A major dust up in 2019 between former Council President Damali Vidot and members of the Chelsea Firefighters Union has been resolved with mediation and apologies after a long investigation – one that some councillors feel was an unwarranted expenditure.
Councillor Vidot told the Record this week that the investigation of wrongdoing conducted by the City at a current cost of $46,000 has been resolved with mediation – a process where the Union has issued an apology and Vidot has said she could have done things a little better during a Council vote on changes to City insurance plans in 2019.
“What I was trying to do is to hold people serving in Public Safety to a level of accountability to our residents,” she said. “I know if I kept going with the investigation, the investigators would have probably suggested a reprimand. They asked if I was open to mediation and Union President Brian Capistran said he should have said something sooner and gotten control of the matter. I admit the way we handled the vote wasn’t the best and wasn’t transparent and not the way I want to lead. I want to put this behind us and move on in 2020.”

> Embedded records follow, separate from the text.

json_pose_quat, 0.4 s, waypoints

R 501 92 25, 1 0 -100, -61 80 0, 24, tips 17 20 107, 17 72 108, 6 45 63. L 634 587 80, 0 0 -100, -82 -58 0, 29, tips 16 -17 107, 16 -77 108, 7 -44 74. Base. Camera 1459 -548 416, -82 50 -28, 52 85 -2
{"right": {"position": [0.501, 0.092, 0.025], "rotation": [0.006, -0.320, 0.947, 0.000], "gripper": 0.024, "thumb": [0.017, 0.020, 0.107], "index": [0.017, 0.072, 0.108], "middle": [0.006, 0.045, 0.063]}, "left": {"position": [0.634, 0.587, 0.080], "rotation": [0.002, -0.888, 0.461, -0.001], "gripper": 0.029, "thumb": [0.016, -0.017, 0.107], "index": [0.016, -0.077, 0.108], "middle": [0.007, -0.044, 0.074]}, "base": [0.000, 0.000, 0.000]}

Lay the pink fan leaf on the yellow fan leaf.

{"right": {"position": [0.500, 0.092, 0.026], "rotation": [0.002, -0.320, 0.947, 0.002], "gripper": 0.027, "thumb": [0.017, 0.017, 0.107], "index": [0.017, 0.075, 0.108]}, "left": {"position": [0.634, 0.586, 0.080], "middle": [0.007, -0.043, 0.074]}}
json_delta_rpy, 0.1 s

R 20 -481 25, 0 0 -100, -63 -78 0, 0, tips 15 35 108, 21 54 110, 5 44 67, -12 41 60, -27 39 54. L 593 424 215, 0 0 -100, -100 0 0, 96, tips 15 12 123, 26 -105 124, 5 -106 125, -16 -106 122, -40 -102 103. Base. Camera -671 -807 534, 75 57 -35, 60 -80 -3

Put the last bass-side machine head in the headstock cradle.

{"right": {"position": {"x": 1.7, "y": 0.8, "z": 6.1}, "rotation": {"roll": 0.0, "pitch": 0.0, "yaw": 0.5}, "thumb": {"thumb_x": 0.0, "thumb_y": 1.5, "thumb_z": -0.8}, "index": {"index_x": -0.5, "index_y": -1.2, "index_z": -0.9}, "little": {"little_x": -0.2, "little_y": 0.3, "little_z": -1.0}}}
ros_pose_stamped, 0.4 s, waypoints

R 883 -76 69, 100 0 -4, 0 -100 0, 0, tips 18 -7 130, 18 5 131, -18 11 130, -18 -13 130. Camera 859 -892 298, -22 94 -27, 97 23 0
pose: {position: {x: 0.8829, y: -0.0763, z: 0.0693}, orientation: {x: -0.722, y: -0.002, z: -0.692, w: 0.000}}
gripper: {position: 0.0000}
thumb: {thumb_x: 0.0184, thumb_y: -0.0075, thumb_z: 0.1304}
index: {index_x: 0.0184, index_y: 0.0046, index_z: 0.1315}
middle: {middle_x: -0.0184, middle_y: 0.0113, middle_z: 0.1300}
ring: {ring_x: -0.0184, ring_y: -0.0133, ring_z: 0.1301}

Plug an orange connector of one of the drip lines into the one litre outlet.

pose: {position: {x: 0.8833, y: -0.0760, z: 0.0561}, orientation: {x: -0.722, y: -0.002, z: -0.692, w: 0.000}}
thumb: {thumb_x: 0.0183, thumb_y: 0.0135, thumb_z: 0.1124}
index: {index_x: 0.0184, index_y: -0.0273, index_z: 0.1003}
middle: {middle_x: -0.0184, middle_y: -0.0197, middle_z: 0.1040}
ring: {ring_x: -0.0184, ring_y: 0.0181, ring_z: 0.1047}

She noted that Capistran was very professional with her at all times, and respectful as well. She said it was two specific members of the Union that crossed the line in her opinion.
Fire Union officials declined to comment on the resolution, but they did issue an official letter of apology in the matter.
“We still believe the City Council poorly handled that public session,” wrote Capistran. “However, notwithstanding our discontent with the process, I concede that the conduct of some of our members and allies was inappropriate, disrespectful and unprofessional. Public employees should never engage in shouting and aggressive behavior towards members of the City Council. For that behavior, I apologize on behalf of the Union. I regret that I did not exhibit more leadership in controlling this reaction. I hope we can all understand it was in the heat of the moment over a very contentious issue that affects all City employees.”
The genesis of the situation came in 2019 when the City Manager was trying to save money on health insurance costs. He had tried to make changes to the percentages previously, but it was rejected. However, he did ask the Council to give him authority to make changes to plan design to save money. That vote was on the agenda the night in question, and the room was packed with mostly Police and Fire Union personnel, many of whom expected to let their feelings be known during the Public Speaking portion at the beginning of the meeting.
However, former Councillor Bob Bishop called to move the question to a vote before Public Speaking, and Vidot allowed it. That triggered the voted and also a lot of anger – as Union members weren’t afforded an opportunity to speak before the vote.
After the vote, there was a huge confrontation in the hallway outside the Council, with some firefighters screaming and threatening Vidot, she said.
“One of the men said, ‘Don’t call us when your house is on fire,’” she said. “It’s one thing when you hear systemic racism or institutional racism, but it’s another thing when you have an older white male on the Fire Department screaming at you and saying they won’t come if your house is on fire. I moved on at first, but was bothered by it.”
That triggered an investigation when Vidot went to City Manager Tom Ambrosino. A retired judge conducted the investigation, and a private investigator was hired, and surveillance video was reviewed from City Hall. There were several hearings that went for many hours before mediation was suggested.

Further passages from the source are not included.